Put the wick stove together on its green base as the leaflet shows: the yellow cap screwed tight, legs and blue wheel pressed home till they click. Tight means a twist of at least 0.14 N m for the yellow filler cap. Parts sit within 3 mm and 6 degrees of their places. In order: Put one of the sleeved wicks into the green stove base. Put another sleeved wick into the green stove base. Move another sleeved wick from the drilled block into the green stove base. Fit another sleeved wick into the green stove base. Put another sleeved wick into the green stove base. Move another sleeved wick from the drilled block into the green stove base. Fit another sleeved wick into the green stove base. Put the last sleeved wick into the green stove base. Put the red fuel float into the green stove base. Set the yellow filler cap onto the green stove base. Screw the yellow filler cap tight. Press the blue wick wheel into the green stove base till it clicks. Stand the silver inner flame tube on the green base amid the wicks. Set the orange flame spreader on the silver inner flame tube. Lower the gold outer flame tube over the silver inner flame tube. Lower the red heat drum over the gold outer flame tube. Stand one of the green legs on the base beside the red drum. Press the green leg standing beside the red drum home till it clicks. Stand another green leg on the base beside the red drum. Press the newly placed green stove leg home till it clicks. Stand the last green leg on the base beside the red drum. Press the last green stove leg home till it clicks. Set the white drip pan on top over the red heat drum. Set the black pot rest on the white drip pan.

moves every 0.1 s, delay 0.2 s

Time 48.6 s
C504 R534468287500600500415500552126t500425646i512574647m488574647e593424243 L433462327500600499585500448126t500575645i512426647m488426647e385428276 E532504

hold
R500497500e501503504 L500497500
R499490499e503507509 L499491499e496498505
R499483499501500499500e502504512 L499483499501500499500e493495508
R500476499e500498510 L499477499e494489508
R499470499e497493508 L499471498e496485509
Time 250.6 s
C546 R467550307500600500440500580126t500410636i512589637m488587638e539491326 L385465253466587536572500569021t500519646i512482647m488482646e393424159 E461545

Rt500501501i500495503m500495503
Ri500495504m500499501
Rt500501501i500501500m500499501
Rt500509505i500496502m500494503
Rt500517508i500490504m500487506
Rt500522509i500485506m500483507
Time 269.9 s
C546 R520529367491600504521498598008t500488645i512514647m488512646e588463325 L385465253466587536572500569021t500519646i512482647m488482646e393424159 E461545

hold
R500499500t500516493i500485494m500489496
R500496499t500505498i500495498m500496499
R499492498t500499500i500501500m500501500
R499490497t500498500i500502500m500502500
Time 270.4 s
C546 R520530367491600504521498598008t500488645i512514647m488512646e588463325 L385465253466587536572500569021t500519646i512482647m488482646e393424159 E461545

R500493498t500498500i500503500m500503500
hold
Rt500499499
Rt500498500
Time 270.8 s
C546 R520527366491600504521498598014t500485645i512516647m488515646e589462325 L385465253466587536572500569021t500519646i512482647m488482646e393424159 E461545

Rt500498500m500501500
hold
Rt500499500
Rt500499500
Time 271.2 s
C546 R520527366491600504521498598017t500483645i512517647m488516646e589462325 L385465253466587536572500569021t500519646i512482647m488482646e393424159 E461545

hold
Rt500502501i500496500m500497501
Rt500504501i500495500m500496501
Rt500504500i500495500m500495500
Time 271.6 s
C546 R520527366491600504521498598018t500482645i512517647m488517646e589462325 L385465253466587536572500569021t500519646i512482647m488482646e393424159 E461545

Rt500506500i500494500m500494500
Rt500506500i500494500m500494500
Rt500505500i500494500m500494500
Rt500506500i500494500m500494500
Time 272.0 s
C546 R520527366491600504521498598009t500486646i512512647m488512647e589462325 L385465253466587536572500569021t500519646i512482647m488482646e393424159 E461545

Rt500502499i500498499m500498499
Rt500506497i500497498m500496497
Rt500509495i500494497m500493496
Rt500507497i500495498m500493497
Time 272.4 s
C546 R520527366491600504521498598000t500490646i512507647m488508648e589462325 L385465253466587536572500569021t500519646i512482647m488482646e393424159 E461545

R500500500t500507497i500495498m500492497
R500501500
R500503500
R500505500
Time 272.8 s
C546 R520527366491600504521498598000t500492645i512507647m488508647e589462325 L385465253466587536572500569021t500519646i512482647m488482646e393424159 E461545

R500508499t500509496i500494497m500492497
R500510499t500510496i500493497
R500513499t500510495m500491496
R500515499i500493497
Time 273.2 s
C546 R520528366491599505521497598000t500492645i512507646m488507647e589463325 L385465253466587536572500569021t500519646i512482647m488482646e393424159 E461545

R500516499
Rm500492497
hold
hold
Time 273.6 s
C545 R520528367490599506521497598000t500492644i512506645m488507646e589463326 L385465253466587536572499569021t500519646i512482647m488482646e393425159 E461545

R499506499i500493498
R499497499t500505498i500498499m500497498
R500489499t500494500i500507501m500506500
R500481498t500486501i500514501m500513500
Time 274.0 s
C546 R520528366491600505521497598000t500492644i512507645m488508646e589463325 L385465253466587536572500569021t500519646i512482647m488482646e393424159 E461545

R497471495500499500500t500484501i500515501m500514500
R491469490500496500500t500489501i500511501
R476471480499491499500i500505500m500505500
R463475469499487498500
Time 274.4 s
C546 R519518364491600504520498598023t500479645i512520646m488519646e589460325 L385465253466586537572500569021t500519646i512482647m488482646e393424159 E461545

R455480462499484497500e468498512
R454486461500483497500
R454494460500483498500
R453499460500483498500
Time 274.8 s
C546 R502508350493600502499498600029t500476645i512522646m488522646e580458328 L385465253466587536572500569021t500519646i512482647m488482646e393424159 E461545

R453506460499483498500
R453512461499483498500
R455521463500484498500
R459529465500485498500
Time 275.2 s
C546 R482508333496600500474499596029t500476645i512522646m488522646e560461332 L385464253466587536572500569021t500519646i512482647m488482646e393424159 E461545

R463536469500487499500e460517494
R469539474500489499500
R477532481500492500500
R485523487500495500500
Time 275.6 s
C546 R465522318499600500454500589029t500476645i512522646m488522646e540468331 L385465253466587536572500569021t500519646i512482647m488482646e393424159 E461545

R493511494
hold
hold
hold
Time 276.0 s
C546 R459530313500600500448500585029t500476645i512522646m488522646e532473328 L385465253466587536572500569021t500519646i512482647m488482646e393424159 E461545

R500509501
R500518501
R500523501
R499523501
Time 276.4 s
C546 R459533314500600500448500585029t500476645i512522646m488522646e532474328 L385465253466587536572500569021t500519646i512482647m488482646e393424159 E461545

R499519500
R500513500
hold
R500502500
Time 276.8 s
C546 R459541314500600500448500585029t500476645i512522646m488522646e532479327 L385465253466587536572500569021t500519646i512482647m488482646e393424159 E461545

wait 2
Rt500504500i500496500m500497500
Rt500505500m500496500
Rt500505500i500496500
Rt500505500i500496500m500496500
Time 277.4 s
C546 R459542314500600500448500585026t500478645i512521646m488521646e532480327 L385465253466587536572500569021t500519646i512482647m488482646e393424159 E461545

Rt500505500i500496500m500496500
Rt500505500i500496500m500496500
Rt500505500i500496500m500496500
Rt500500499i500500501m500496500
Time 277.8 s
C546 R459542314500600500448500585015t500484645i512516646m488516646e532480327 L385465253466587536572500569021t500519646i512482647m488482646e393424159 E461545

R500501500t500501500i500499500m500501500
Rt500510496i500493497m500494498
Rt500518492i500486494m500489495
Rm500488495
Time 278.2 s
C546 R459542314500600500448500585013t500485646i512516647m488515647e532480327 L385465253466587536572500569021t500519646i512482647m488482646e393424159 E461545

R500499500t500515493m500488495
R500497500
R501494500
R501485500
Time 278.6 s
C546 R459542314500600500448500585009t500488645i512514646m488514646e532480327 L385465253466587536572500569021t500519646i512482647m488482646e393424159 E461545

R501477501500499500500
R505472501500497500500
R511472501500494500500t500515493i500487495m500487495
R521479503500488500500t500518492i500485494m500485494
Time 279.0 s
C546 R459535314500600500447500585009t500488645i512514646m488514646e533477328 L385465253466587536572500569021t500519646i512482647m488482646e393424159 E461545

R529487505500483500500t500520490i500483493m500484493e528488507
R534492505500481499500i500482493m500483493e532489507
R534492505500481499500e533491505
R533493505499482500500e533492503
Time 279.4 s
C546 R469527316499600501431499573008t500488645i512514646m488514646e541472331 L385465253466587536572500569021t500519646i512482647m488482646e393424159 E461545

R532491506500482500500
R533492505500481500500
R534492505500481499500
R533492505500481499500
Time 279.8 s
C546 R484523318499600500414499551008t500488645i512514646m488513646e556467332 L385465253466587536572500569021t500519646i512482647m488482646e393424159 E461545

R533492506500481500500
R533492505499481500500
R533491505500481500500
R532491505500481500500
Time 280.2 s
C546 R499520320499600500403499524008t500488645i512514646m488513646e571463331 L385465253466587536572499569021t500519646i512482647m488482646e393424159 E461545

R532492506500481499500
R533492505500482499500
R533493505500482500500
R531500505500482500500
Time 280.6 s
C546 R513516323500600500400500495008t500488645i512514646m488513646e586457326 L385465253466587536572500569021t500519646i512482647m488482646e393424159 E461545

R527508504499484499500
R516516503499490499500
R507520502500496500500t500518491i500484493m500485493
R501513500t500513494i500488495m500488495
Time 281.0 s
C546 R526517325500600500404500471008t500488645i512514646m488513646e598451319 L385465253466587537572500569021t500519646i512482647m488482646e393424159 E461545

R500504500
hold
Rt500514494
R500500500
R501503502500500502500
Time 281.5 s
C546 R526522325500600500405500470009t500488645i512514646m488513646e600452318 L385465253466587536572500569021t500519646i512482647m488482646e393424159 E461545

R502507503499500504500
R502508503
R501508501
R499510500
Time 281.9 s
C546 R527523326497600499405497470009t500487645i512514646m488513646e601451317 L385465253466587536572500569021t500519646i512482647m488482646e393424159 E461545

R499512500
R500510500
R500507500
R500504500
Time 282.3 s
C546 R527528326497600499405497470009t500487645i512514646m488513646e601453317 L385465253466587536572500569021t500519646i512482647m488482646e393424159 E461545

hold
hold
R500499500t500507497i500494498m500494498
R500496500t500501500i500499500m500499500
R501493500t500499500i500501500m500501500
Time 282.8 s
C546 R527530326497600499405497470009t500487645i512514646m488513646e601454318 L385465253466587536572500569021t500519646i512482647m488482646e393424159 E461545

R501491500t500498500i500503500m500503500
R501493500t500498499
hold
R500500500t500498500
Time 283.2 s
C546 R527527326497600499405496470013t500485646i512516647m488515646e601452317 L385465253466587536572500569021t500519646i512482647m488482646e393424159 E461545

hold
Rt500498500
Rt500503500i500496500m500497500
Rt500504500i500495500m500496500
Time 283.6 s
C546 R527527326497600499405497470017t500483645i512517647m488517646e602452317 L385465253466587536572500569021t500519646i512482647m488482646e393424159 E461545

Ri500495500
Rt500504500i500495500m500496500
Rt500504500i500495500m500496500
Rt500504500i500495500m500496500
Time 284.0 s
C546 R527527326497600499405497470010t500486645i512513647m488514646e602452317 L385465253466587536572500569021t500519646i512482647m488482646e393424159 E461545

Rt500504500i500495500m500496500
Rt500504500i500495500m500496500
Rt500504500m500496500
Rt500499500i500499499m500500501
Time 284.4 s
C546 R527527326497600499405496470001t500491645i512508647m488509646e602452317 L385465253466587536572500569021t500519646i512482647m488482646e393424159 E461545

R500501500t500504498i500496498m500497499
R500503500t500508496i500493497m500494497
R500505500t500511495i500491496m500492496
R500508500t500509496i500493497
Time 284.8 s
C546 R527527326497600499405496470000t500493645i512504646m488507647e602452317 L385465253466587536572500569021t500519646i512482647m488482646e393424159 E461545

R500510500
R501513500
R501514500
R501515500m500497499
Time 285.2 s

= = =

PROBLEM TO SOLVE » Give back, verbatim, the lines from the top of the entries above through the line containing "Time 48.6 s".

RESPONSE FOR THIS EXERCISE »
Put the wick stove together on its green base as the leaflet shows: the yellow cap screwed tight, legs and blue wheel pressed home till they click. Tight means a twist of at least 0.14 N m for the yellow filler cap. Parts sit within 3 mm and 6 degrees of their places. In order: Put one of the sleeved wicks into the green stove base. Put another sleeved wick into the green stove base. Move another sleeved wick from the drilled block into the green stove base. Fit another sleeved wick into the green stove base. Put another sleeved wick into the green stove base. Move another sleeved wick from the drilled block into the green stove base. Fit another sleeved wick into the green stove base. Put the last sleeved wick into the green stove base. Put the red fuel float into the green stove base. Set the yellow filler cap onto the green stove base. Screw the yellow filler cap tight. Press the blue wick wheel into the green stove base till it clicks. Stand the silver inner flame tube on the green base amid the wicks. Set the orange flame spreader on the silver inner flame tube. Lower the gold outer flame tube over the silver inner flame tube. Lower the red heat drum over the gold outer flame tube. Stand one of the green legs on the base beside the red drum. Press the green leg standing beside the red drum home till it clicks. Stand another green leg on the base beside the red drum. Press the newly placed green stove leg home till it clicks. Stand the last green leg on the base beside the red drum. Press the last green stove leg home till it clicks. Set the white drip pan on top over the red heat drum. Set the black pot rest on the white drip pan.

moves every 0.1 s, delay 0.2 s

Time 48.6 s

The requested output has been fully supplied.